My function is very complicated and does many things, and in the end I get for each row of DF a new row. Let's say for simplicity that the function adds 1 to column 1, 2 to column 2 and 3 to column 3 (this of course can be vectorized, but my function, lets call it Funct, does much more). So:
Funct = function(DF) {
DF[1]= DF[1]+1
DF[2] = DF[2]+2
DF[3] = DF[3]+3
return(DF)
}
How do I apply this function in the most efficient way to get in the end a new data frame with the output:
> DF
x y z
<dbl> <dbl> <dbl>
1 51 134 3.82
2 50 126 4.00
3 21 132 3.63
回答1:
apply
is a bad option for data frames because it is designed for matrices, and thus will coerce a data frame input to a matrix before iterating. Aside from occasionally being an expensive conversion (which has to be reversed afterwards), the real problem with this is that matrices in R can only handle a single type, whereas data frames can have a different type for each variable. Thus, while it will work fine for the data here, you'll often end up with type coercion happening in a matrix you can't see, when numbers are coerced to character because another column is a factor. If you really want to use apply
, explicitly coerce to a matrix beforehand so you can see what it is working with, and you'll avoid a lot of annoying bugs.
But there's a better option than apply
: instead, iterate in parallel over the variables (columns) and then coerce the resulting list back to a data frame. purrr::pmap_dfr
will handle both parts:
library(tidyverse)
DF = data_frame(x = c(50, 49, 20),
y = c(132, 124, 130),
z = c(0.82, 1, 0.63))
DF %>%
pmap_dfr(~list(x = ..1 + 1,
y = ..2 + 2,
z = ..3 + 3))
#> # A tibble: 3 x 3
#> x y z
#> <dbl> <dbl> <dbl>
#> 1 51. 134. 3.82
#> 2 50. 126. 4.00
#> 3 21. 132. 3.63
You can do the same thing in base R with
do.call(rbind, do.call(Map,
c(function(...){
data.frame(x = ..1 + 1,
y = ..2 + 2,
z = ..3 + 3)
},
DF)
))
#> x y z
#> 1 51 134 3.82
#> 2 50 126 4.00
#> 3 21 132 3.63
...though it's not terribly pretty.
Note that a vectorized solution, when possible, will be much, much faster.
DF %>%
mutate(x = x + 1,
y = y + 2,
z = z + 3)
#> # A tibble: 3 x 3
#> x y z
#> <dbl> <dbl> <dbl>
#> 1 51. 134. 3.82
#> 2 50. 126. 4.00
#> 3 21. 132. 3.63
回答2:
Just use apply
...
DF2 <- as.data.frame(t(apply(DF, 1, Funct)))
DF2
x y z
1 51 134 3.82
2 50 126 4.00
3 21 132 3.63
回答3:
If this is perfectly numeric
, you can get away with
as.data.frame(t(apply(as.matrix(DF), 1, `+`, c(1,2,3))))

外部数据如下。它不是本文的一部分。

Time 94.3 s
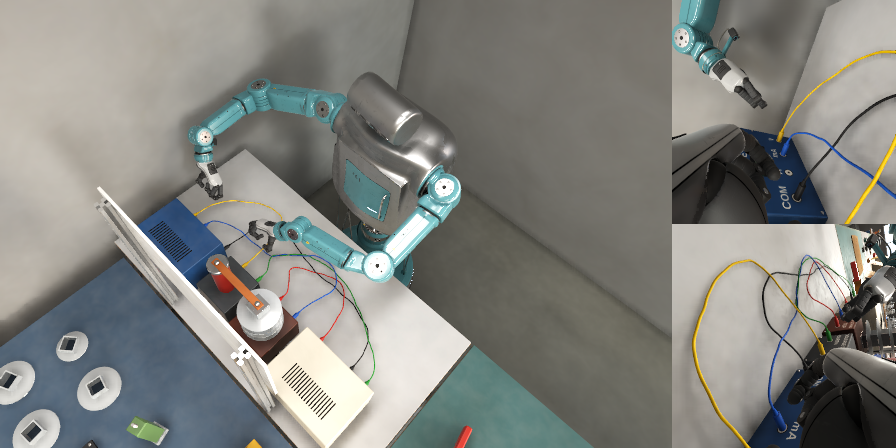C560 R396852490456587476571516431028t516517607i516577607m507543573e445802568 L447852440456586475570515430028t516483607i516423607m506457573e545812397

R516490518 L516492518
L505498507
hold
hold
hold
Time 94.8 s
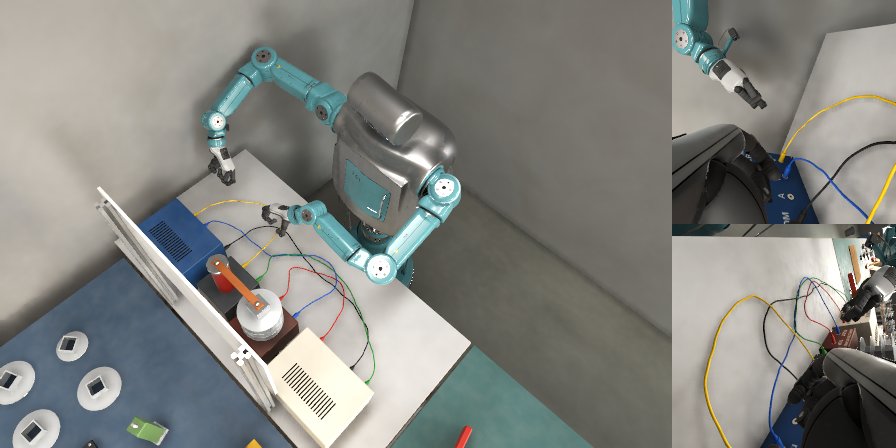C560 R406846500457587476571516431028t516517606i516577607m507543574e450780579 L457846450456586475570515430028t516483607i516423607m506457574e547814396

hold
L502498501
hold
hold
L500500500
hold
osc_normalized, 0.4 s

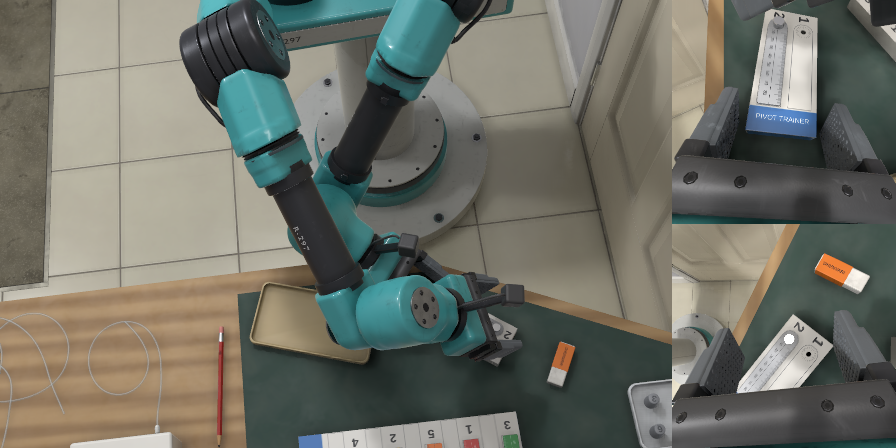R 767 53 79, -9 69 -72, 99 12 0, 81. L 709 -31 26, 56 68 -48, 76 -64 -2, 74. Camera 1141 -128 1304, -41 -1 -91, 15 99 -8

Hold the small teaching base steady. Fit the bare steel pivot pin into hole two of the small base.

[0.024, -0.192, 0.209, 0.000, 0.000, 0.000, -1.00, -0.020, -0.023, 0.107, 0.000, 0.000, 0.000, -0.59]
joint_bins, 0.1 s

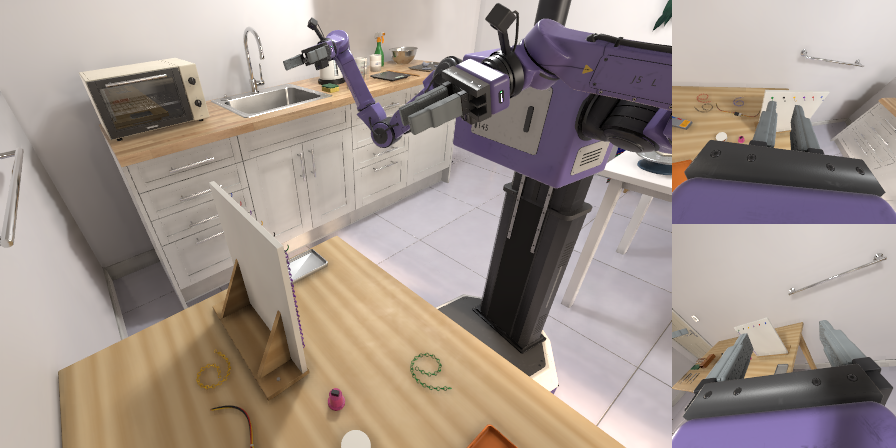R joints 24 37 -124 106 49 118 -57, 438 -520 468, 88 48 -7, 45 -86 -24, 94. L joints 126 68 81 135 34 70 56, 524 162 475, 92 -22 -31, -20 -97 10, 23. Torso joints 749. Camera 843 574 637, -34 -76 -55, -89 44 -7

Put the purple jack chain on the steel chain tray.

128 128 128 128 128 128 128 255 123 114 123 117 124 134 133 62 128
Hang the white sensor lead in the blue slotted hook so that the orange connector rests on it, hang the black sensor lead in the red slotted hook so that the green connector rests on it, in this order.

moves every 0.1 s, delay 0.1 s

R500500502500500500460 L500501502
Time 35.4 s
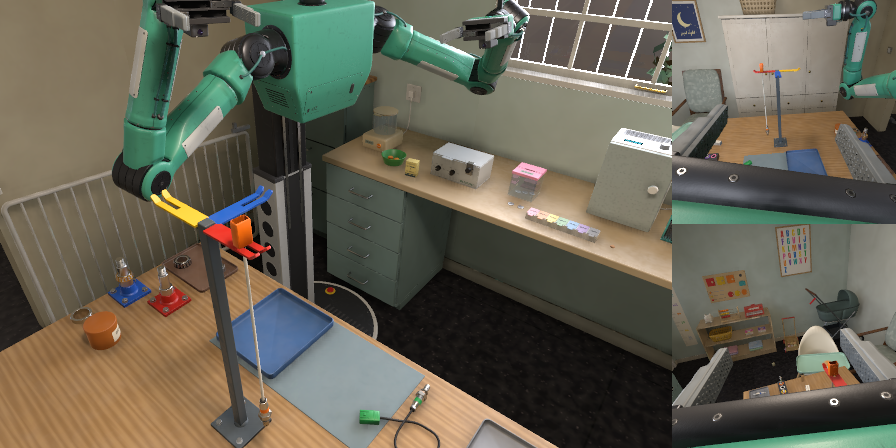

as.data.frame(t(apply(DF, 1, Funct))) # better, per AndrewGustar's answer
which will likely be the fastest you can do. However, if you have anything other than numeric
in the data (e.g., integer
or *gasp* character
), using apply
will result in conversion out of numeric
, not what you want. (I am including as.matrix
in the first example to demonstrate what is actually happening within apply
, not that you actually need that in your code. This matrix conversion is why apply
can be problematic to non-homogenous frames.)
As was stated in other comments, if your data is truly all-numeric
, you will gain significant performance (and, if relevant, storage) improvements by converting it to a matrix
and dealing with it as such.
For heterogenous-class frames (or if you just want to be robust for future changes), try this:
do.call(rbind, by(DF, seq_len(nrow(DF)), Funct))
# # A tibble: 3 × 3
# x y z
# * <dbl> <dbl> <dbl>
# 1 51 134 3.82
# 2 50 126 4.00
# 3 21 132 3.63
Edit
If you need to include all data when you aggregate each row:
Pass the whole
DF
as another argument, such asFunct(DF1, DFall)
. This would be called asby(DF, seq_len(nrow(DF)), Funct, DFall=DF)
;If your access to all rows is merely an aggregation that can be calculated once and passed to
Funct
as an additional argument (thinkFunct(DF1, DFall)
), then do that calc once, and then pass it as above in place of the whole frame;Otherwise, use a
for
loop. None of the offered solutions (nor that I can think of now) facilitate this type of view.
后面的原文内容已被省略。